1 Affondata nella rada di Valona da un aerosilurante britannico il 14 marzo 1941

2 Felice Giuseppe Ferrero, fratello del padre di Dino

3 Teodolinda Arminio di Monforte, sorella della madre di Dino

4 Amico di Dino

12 marzo 1941

Alla famiglia

Ferrero Luigi

V. P.Umberto 28

(Torino) Alpignano

Mittente

Ferrero Dino

Artigliere

distacc. base

POSTA MILITARE 29/A

Z.O. 12.3.41

Carissimi,

Ieri sono stato a Valona, e sono rientrato alle ore 23, non avendo trovati molti automezzi.

Vi scrissi due o tre giorni addietro, ma dubito che abbiate ricevuto, avendo forse eccesso nello (???) di me. Non ho potuto trovare Romitelli1, non avendone avuto il tempo. Ho ricevuto da Tripoli ricevuta di lettera e fotografia. Non ho potuto oggi rispondervi, causa il tanto lavoro, ma appena posso lo farò. Anche a Silvana risponderò. Abbiate tutti i miei pensieri affettuosi e tanti Baci.

Vostro Dino

1 Amico di Dino

10 marzo 1941

P.M.29/A 10/3/41 XIX°

Carissimi tutti,

Stamane avrei da dirvi una cosa per la quale però devo serbare il più grande segreto non sapendo se i nostri bollettini di guerra potranno già dire qualcosa oggi stesso. Sappiate però che quanto annunziatovi in precedenza è lucente realtà oggi. Ieri mattina si è compiuto il volere di tutti noi. A fianco al nostro ardire, vi era un Uomo che ci dà tutto l’entusiasmo che un combattente può avere: Colui che ha sempre portato la nostra Patria verso la vittoria, l’Impero. Un uragano di fuoco si è scatenato nelle prime ore di ieri. Chi può resistere alla ”Cagliari?

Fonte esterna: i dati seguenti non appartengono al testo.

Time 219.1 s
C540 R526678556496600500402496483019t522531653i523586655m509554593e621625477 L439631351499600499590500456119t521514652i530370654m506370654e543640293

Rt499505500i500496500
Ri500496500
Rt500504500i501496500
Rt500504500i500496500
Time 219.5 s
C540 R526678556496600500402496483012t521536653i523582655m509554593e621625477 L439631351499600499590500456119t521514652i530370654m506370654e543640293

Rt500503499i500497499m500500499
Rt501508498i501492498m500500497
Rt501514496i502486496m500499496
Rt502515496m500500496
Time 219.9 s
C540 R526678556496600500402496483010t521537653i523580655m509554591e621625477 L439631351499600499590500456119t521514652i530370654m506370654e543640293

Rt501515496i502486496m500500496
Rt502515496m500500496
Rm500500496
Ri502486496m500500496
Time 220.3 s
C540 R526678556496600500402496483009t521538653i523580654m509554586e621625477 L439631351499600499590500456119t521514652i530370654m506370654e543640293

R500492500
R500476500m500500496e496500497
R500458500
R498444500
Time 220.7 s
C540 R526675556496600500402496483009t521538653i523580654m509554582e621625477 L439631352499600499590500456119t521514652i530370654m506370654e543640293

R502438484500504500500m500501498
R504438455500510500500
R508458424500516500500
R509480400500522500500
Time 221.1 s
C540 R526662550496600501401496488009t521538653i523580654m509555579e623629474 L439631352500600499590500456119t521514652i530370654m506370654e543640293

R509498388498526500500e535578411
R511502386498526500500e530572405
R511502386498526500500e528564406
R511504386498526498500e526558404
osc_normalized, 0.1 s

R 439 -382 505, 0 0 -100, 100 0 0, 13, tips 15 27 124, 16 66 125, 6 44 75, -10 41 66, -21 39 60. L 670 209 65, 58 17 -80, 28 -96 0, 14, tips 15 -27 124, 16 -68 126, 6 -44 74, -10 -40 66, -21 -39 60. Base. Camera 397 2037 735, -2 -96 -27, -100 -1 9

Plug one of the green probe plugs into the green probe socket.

Tutti i soldati che erano su questo fronte sapevano questo, e già prima che noi arrivassimo, quando sapevano che erano in arrivo i nostri gioivano. Vi dico con la più grande sincerità, scevra da ogni spirito di corpo, che eravamo, e siamo calcolati come invincibili. E lo sanno i nemici cosa voglia dire il trovarsi di fronte. Forse quando riceverete le mie affrettate righe, saprete di noi, e della Cagliari in particolare, perché l’Uomo stesso che ci ha visto scattare come un sol uomo, era venuto sul nostro fronte per assistere da esso alla più potente e audace azione. Ora, il domani è nostro, tutte le nostre azioni sono per rendere più grande ed immortale la Patria. Se le terre fossero carta, se il mare inchiostro, non basterebbero a descrivere tutto il grandioso, tremendo irresistibile nostro incedere. Per sventura oggi piove grosso un dito, ma anche questo passerà, e il sole risplenderà nuovamente radioso; il sole di vittoria. Qui a questa lettera vi accludo il breve ed eloquente parlare del nostro Comandante di C. d’armata, che voi ben conoscerete quale Comandante delle forze in Spagna, e di sbarco in Albania; Tutto è stato scritto dopo avere visitato la nostra divisione in linea.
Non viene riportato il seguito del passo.